The field of fmri statistical analysis is a bit controversial, so you may
get replies that disagree with mine, but here goes!

I think the reviewer is concerned that you are selectively reporting the
most active part of the cluster by limiting the analysis to the data
surrounding the peak voxel. That introduces bias into the results. Lots of
early fmri papers did this, and people are more careful about it now.

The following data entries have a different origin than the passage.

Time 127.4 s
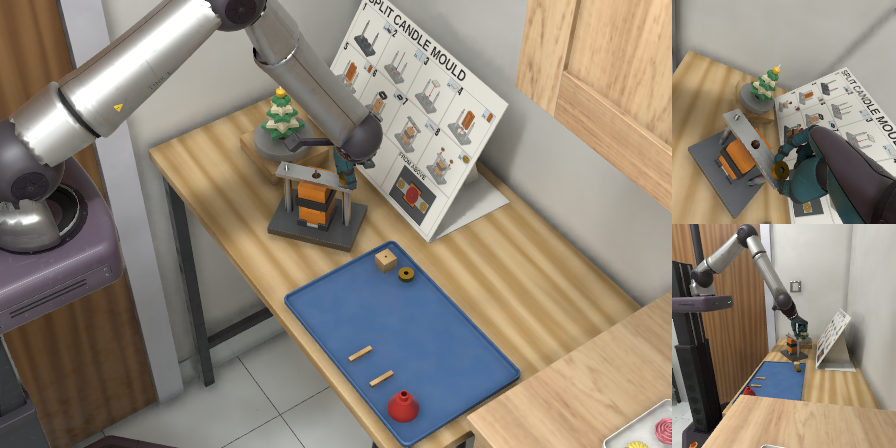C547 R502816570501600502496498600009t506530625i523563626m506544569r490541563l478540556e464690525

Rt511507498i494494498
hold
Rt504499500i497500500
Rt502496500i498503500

Strictly speaking, decisions about analysis should be made before the data
is acquired, i.e. the statistical threshold that will be used, and the
regions of interest that will be analyzed.

Two methods that avoid bias are:

1) choosing the spherical region (or regions) for analysis before you look
at the data, based on previous publications.

2) run two identical tasks on each patient, and use one of the datasets, at
a chosen statistical threshold, to generate masks that are then used to
limit the analysis of the second set of data.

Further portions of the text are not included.